BHandler causes B's to undergo certain virtual unary operations, i.e.
ones that involve only one B.  These are easy to implement.  To sketch
what I mean in case I'm being unclear:

    class B {
        void unary_op() =0;
    };
    class D1 : public B {
        void unary_op();
    }
    class BHandler {
        B *b0, *b1;
        void do_unary_op();
    }
    void BHandler::do_unary_op()
    {
        b0->unary_op();
    }

Now my problem is, BHandler needs to make B's undergo binary
operations, and I have been struggling to find a way to implement
these in an elegant manner.  Here are a few of the solutions I have
found:

(1) Cast B to D1 within a D1 member function:

    void BHandler::do_binary_op()
    {
        b0->binary_op(b1);
    }
    void D1::binary_op(B* that_)
    {
        D1 *that = (D1 *) that_;
        // do stuff with this and that
    }

    I don't like this solution very much because even though I know
    that_ can be converted to a D1*, the cast still seems dangerous.

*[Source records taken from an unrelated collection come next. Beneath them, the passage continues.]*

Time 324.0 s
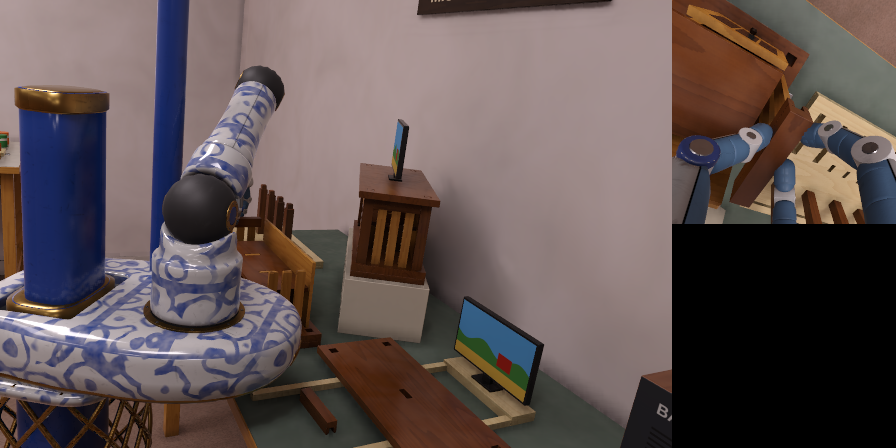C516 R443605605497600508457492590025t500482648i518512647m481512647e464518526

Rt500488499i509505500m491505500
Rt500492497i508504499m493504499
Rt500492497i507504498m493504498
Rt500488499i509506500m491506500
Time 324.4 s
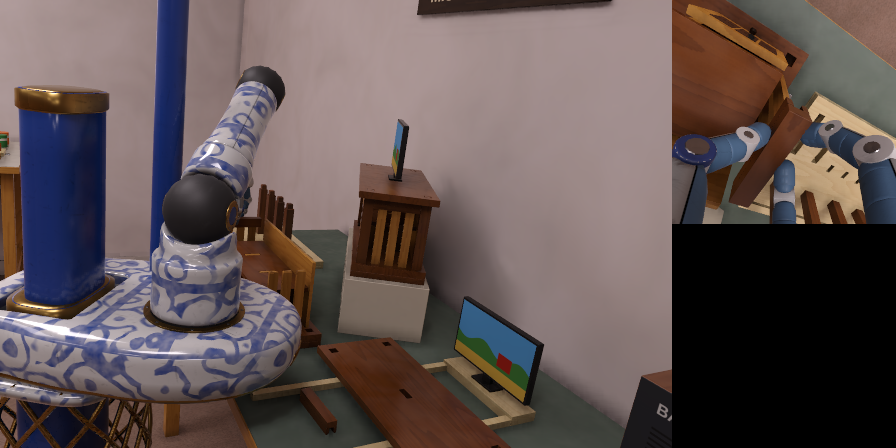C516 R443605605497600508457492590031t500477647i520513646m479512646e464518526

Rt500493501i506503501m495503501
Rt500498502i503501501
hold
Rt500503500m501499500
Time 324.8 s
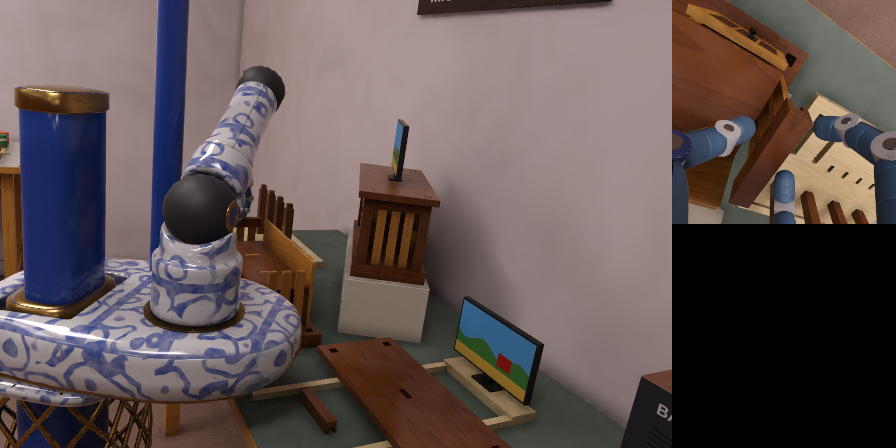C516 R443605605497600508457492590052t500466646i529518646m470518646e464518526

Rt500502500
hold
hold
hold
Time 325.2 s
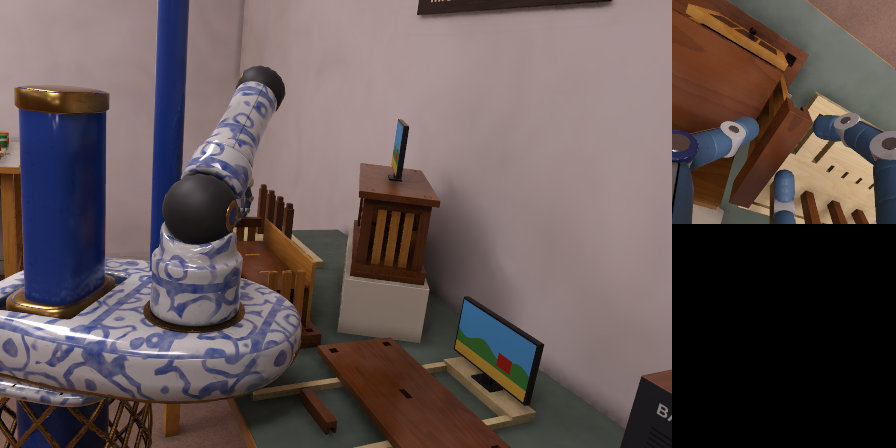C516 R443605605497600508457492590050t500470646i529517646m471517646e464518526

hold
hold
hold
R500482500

(2) Take advantage of the fact that the only truly safe way to convert
    a B* to a D1* is through a virtual function call:

    void BHandler::do_binary_op()
    {
        b1->operate_with();
        b0->binary_op();
    }
    D1::operate_with()
    {
        that = this;  // then, that is a static member of D1, of type D1*
    }
    D1::binary_op()
    {
        // do stuff with this and that
    }

    This is even worse because in my application some calls to
    binary_op() need to be nested, so I still have to put a copy of
    that in an automatic variable, i.e.

    D1::binary_op()
    {
        D1* mythat = that;
        // do stuff with this and mythat
    }

(3) The safest implementation I have thought of seems less error-prone
    but is somewhat cumbersome:

    class BHandler {
        B *b0, b1;
        void do_binary_op();
        void provide_that();
    }
    void BHandler::provide_that()
    {
        b1->is_that();
    }
    class B {
        void is_that() =0;
        void request_that() =0;
    }
    class D1 : public B {
        D1 (BHandler* h_) : h(h_) {}
        BHandler* h;
        D1* that;
        static D1* static_that;
        void is_that() { static_that = this;}
        void request_that()
          { h->provide_that(); that = static_that; }
        void binary_op();
    }
    void D1::binary_op()
    {
        request_that();
        // do stuff with this and that
    }    

    This is my favorite implementation because by merely glancing at
    the code one can tell it is safe... but at what cost?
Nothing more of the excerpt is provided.